I had given up the idea of finding anyone to really love by the time I moved from NYC back to Houston in 1993. Then two years later, I met my now-husband via a bulletin board on the old CompuServe -- completely by accident and with no intention of any romantic involvement.

Go figure.

Keep us posted.

Janet

memclean said...

What's the over/under for when you plunk down the first $40?

memclean said...

Actually my father who's in his seventies and therefore probably slightly more decrepit than you has launched himself full force into internet dating. He has three cell phones and is juggling as many women as he can. Weirds me out.

Reluctant Bachelor said...

michael--

As Faron Young once said, "If you ain't lovin', you ain't livin'!"

janet--

Glad you enjoyed it. I will indeed keep the dispatches coming.

Anonymous said...

How'd you like Otto?

Best thing I had there was the olive oil gelato.

Reluctant Bachelor said...

pepys--

I dig Otto. I generally love Batali's approach to cooking. Simple preparations, traditional combinations, fresh high-quality ingredients; it's foolproof once you master some basic techniques.

We split four small pizzas. The botarga and fennel was quite good; the lardo was a disappointment; the mushroom was excellent; and the vongole--a white pizza piled high with small clams in the shell--was my favorite, as it was on my previous visit. We skipped desert but enjoyed a round of grappas di barolo, which were exquisite, as was the reasonably priced bottle of barolo we had with our pizzas.

Lisa Meltzer said...

You'll notice that while I was dogsitting, I left your bottle of grappa untouched.... :P

Reluctant Bachelor said...

Had you touched the grappa bottle you would have noticed that TD and I polished it off several weeks ago in a Herculean bout of grappa drinking. KD drove home, understandably. Hope you helped yourself to the Calvados, of which Glen Campbell sang so beautifully.

Lisa Meltzer said...

Nah, didn't try the Calvados yet. If there's any left at this point, the dogs and I will dip into it tomorrow. My theory is that it will help me write one jim-dandy of an ethics research paper.

Anonymous said...

I think of match.com as "the girl catalog." In times past I've met some very nice ladies by using it, but for the last two years or so, it seems like no one new has signed up. I see the same (undesirable) profiles over and over.

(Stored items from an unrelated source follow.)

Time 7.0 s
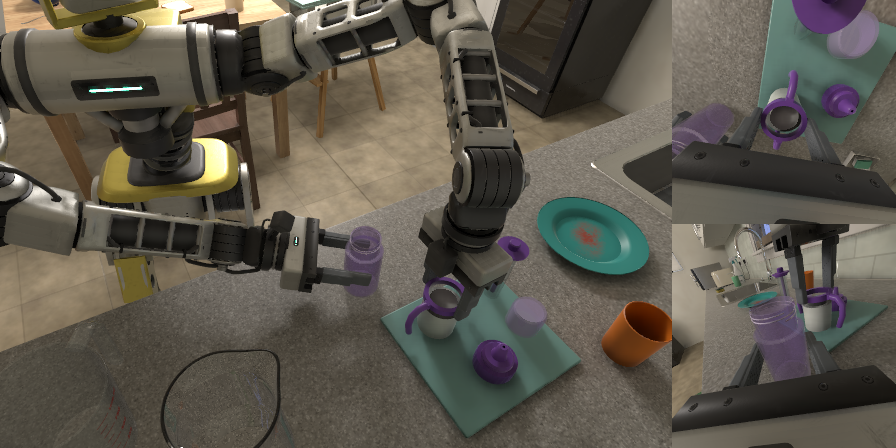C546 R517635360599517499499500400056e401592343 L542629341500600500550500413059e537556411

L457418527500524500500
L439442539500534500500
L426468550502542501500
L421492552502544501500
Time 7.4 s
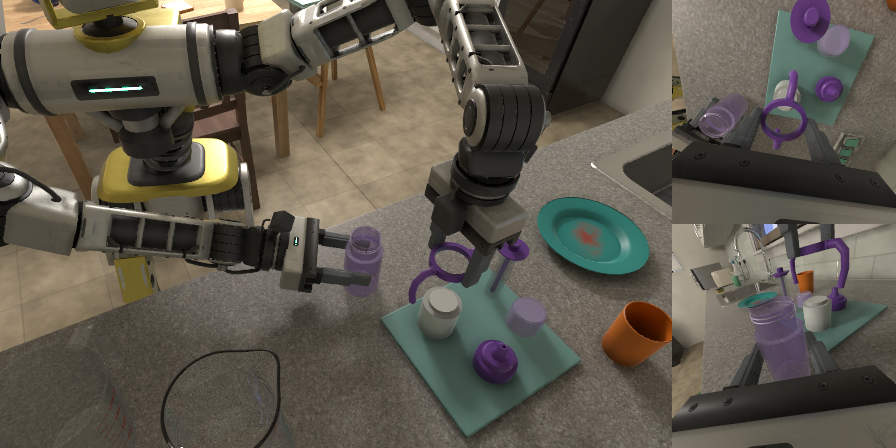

Sigh. Somebody new move here.

Claire said...

online dating is just a rehearsal for when you meet someone you actually like...the actually-liked seem to appear in more random, ridiculous and unexpected ways.

but rehearsing can be fun: it gives you a good arsenal of hilarious date stories.

Anonymous said...

As the TD referred to above in discussion of Grappa consumption, I must take exception to the use of "Herculean" to describe our feat. As I recall (dimly) the bottle was not full when we stated, so our task was more workmanlike. Not "Sisyphean" (the end was in sight, and we didn't have to do it again and again, though we may well), but perhaps "Ruthian" as we hit it out of the park, baseball fans both. Plus we needed to dull the pain of the softball heel injury the RB incurred earlier that eve.

Lisa Meltzer said...

Update: Calvados is not at all conducive to writing a research paper, unless your goal is to write a research paper that stinks out loud.

Reluctant Bachelor said...

TD--

I stand corrected, and chastened. I shan't take literary license with our exploits again.

Anonymous said...

so I'm the only one who thinks it's just a bad, awful, terrible idea that extrastorchy is reading this blog and posting comments? ok then, i'll just keep my opinion to myself.